Subtile réflexion sur les paradoxes de la mondialisation, Circumnavigation jusqu’à épuisement jette un regard sur l’œuvre de Clarissa Tossin.
Pour l’artiste brésilienne Clarissa Tossin, qui vit désormais à Los Angeles, tout a commencé avec les grandes explorations des XVe et XVIe siècles, depuis Christophe Colomb jusqu’à Pedro Álvares Cabral (le “découvreur” du pays dont est originaire la plasticienne), en passant par Magellan, dont l’équipage réalisa le premier tour du monde en bateau – la fameuse circumnavigation. Sans le savoir, explorateurs et conquistadors donnèrent en effet le top départ de l’économie mondialisée, dont l’essor a mené à un capitalisme effréné, fondé sur l’exploitation à tous crins des ressources, la surproduction et la surconsommation, les échanges généralisés de biens, personnes, plantes, animaux, nourriture… et de maladies aussi. La série intitulée Circumnavigation jusqu’à épuisement (qui donne son nom à l’exposition) tresse ensemble – selon la technique des Baniwas d’Amazonie – des bandes de cartons de livraison Amazon et des images satellites de la Terre prises par la Nasa, jusqu’à former une mappemonde similaire aux antiques cartes du Theatrum Orbis Terrarum d’Abraham Ortelius, le premier atlas moderne. Sauf que les motifs tissés par Clarissa Tossin mettent surtout en évidence les zones de la planète rongées par les mines de lithium et de coltan servant à fabriquer smartphones et autres batteries de voitures électriques !

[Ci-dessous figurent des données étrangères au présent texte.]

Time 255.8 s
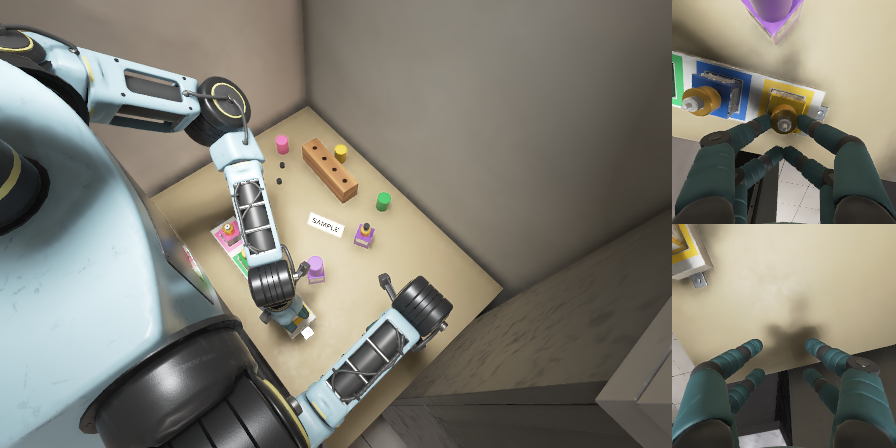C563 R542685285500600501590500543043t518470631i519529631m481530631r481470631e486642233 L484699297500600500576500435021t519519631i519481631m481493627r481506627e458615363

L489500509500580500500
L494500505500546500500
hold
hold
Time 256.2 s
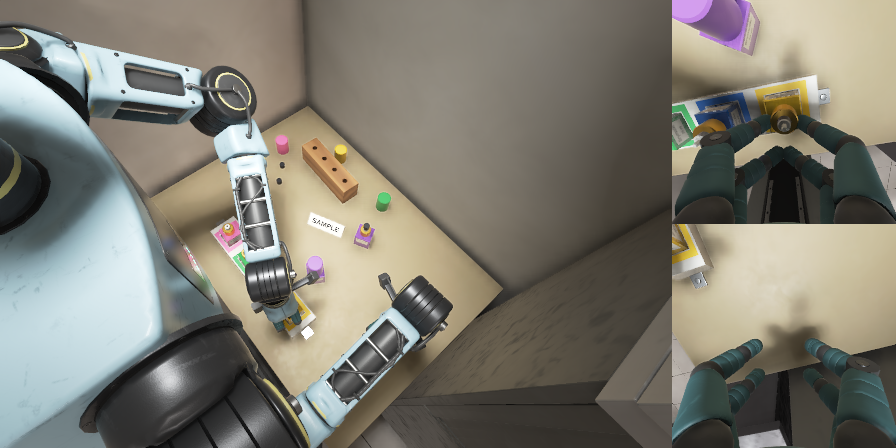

Véritable sous-produit de la révolution industrielle et de la société de consommation, le réchauffement climatique est également au centre des préoccupations de l’artiste. Pour Death by Heat Wave, créé spécialement pour l’exposition (et réalisé en partenariat avec l’Office national des Forêts), un monumental érable du bois de Didenheim – qui n’avait pas résisté à la sécheresse de 2019 – a été coupé, tronçonné, transporté et entièrement moulé, branche par branche : l’empreinte siliconée de son cadavre envahit l’espace de La Kunsthalle. Déjà en 2019, Tossin avait tressé des écorces de bois et des images satellites de l’Amazonie alors en proie à de terribles incendies. Intitulé A Queda do Céu (La Chute du ciel, en portugais), ce triptyque fait apparaître le découpage géométrique des parcelles déboisées par l’agrobusiness brésilien, dont le président Jair Bolsonaro défend, envers et contre toute la communauté internationale, les juteux intérêts. Aux négationnistes climatiques, la plasticienne rappelle avec éclat combien les catastrophes des dernières années n’ont de “naturelles” que le nom. Seul l’Homme en est responsable. Tous les êtres humains, collectivement et individuellement. Sans exception. Becoming Mineral présente ainsi une saisissante série de masques mortuaires, moulés sur le propre visage de la jeune femme pendant le confinement de 2020 avec les restes d’argile et autres déchets de matières qu’elle utilise pour son travail.